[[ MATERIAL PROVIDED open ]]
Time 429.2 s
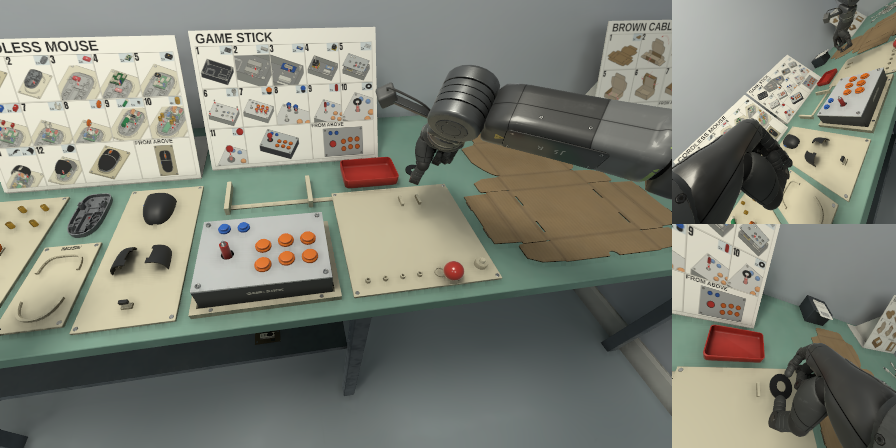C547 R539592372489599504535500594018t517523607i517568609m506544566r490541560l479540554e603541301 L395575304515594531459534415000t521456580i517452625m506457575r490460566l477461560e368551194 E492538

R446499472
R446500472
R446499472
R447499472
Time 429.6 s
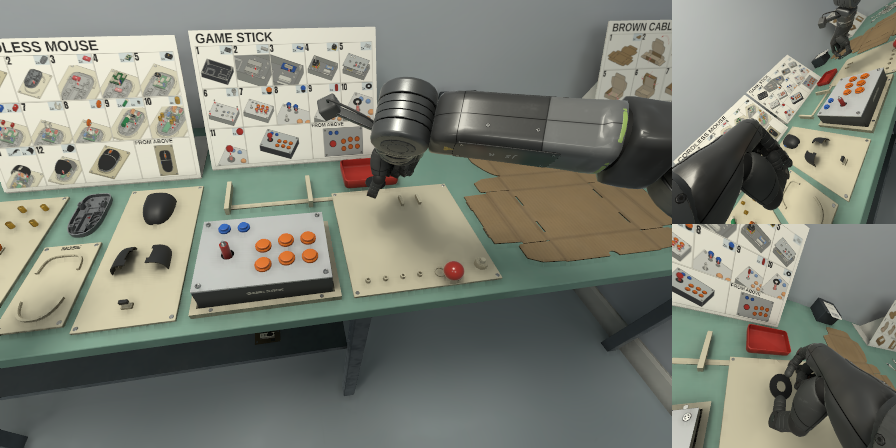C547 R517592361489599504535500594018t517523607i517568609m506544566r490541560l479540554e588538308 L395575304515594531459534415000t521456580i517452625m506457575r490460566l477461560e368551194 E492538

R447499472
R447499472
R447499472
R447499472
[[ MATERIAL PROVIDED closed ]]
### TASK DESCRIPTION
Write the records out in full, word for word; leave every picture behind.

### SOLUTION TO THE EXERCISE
Time 429.2 s
C547 R539592372489599504535500594018t517523607i517568609m506544566r490541560l479540554e603541301 L395575304515594531459534415000t521456580i517452625m506457575r490460566l477461560e368551194 E492538

R446499472
R446500472
R446499472
R447499472
Time 429.6 s
C547 R517592361489599504535500594018t517523607i517568609m506544566r490541560l479540554e588538308 L395575304515594531459534415000t521456580i517452625m506457575r490460566l477461560e368551194 E492538

R447499472
R447499472
R447499472
R447499472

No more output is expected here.